Далекое близкое | страница 21



Но вот и желанная «всепетая»; вот и конец. Гришка, уже бодрый, принес в цебарке>[27] воды с Донца. Большой старинный медный крест и кропило лежали на столе — я их раньше не приметил.

«Во имя отца и сына и святого духа», — торжественно произносит маменька и троекратно погружает в цебарку крест.

«Спаси, господи, люди твоя и благослови достояние твое!» — запевает маменька, мы все подхватываем — и торжественно двигаемся ко всем углам комнат. Маменька кропит и поет хорошо. Гришка фальшивит, страшно спешит и поминутно крестится, отбрасывая скобку от глаз.

Переходим в другую комнату, в третью, и везде-везде — и на пол, и на потолки, и во все окна — маменька кропит святой водою.

Так обошли весь дом. Вернулись опять к образу; здесь все подходили к кресту, и маменька всех нас кропила в затылок. Потекла вода за шею; надо было ото лба святой водой смачивать щеки и все лицо.

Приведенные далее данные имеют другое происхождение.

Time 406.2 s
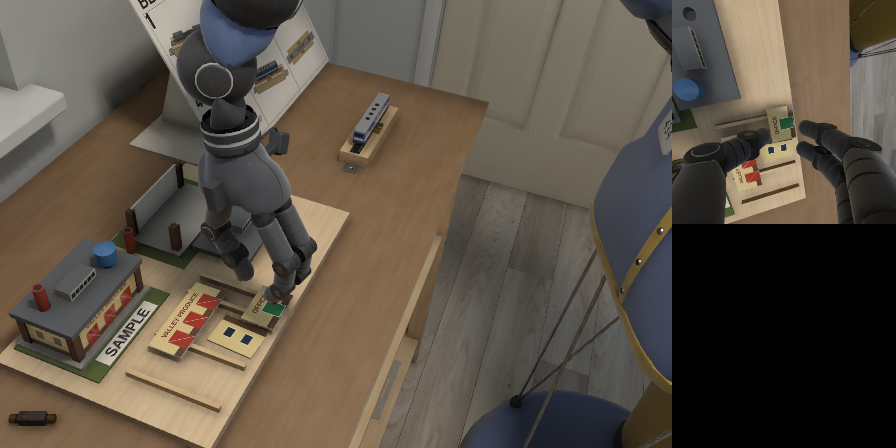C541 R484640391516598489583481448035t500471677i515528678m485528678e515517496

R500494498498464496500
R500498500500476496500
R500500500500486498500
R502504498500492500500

После акафиста мы набегались всласть на светлых полах в чисто выбеленных комнатах.

В нашей хатке, на постоялом дворе у бабеньки, нам стало уже скучно, и мы всё приставали к маменьке, чтобы нас опять взяли в новый дом и чтобы нам скорей переезжать туда жить.


IV
Постоялый двор

В большом доме у бабеньки, в чистых горницах, было очень чисто и богато. Крашеные желтые полы, огромные образа в серебряных ризах с золотыми венцами. В красивом комоде за стеклами висели серебряные ложечки, врезанные в дерево. Блестящий гладкий комод с необыкновенной, волнисто изогнутой крышкой особенно поражал меня чистотой, металлической ручкой и золотыми украшениями над дырочками для ключей. Только я не любил страшной картины, висевшей в черной раме на средней стене одной из горниц. Там был намалеван молодой курчавый панич, держащий за волосы громадную мертвую голову с пробитым лбом. Такое страшилище эта голова — синяя-пресиняя, и панич также синий и страшный! Маменька говорила, что это Давид с головой великана Голиафа. Я боялся даже проходить мимо этой картины. Да нас редко и пускали в горницы; разве в праздники, когда мы ходили поздравлять бабеньку.

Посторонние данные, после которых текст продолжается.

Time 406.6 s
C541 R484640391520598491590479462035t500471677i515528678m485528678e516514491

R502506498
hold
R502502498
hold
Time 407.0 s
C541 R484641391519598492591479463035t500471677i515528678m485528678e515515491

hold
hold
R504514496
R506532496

Через большой коридор мы часто проходили на кухню и здесь иногда видели, как обедают проезжие извозчики.

Бывало, зимою, под вечер, в большой мороз, тетка Мотря, плотно закутанная, с фонарем в руках давно уже поджидает у ворот проезжающих; когда остановится тяжелый обоз возов в двадцать, она подходит ближе и мягко, нараспев зазывает:

— Заезжайте, почтенные, заезжайте!

Остановились. Заиндевелые, тяжело одетые люди приближаются к ней.